“Julia has been revolutionizing scientific and technical computing since 2009,” says Edelman, the year the creators started working on a new language that combined the best features of Ruby, MatLab, C, Python, R, and others. Edelman is director of the Julia Lab at MIT and one of the co-creators of the language at MIT’s Computer Science and Artificial Intelligence Lab (CSAIL).
Julia, which was developed and incubated at MIT, is free and open source, with more than 700 active open source contributors, 1,900 registered packages, 41,000 GitHub stars, 2 million downloads, and a reported 101 percent annual rate of download growth. It is used at more than 700 universities and research institutions and by companies such as Aviva, BlackRock, Capital One, and Netflix.
The much anticipated 1.0 release of Julia is the culmination of nearly a decade of work to build a language for greedy programmers.

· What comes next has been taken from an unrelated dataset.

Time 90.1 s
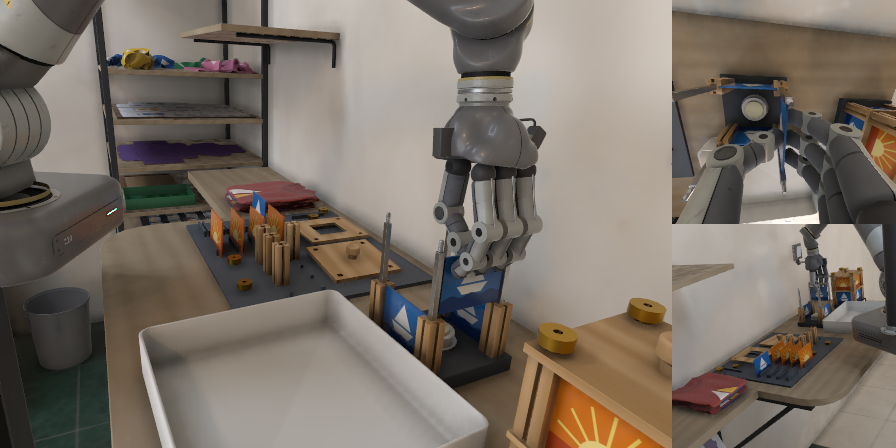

JuliaCon2018 celebrated the event with a reception where the community officially set the version to 1.0.0 together.
We want a language that’s open source, with a liberal license. We want the speed of C with the dynamism of Ruby. We want a language that’s homoiconic, with true macros like Lisp, but with obvious, familiar mathematical notation like Matlab. We want something as usable for general programming as Python, as easy for statistics as R, as natural for string processing as Perl, as powerful for linear algebra as Matlab, as good at gluing programs together as the shell. Something that is dirt simple to learn, yet keeps the most serious hackers happy. We want it interactive and we want it compiled.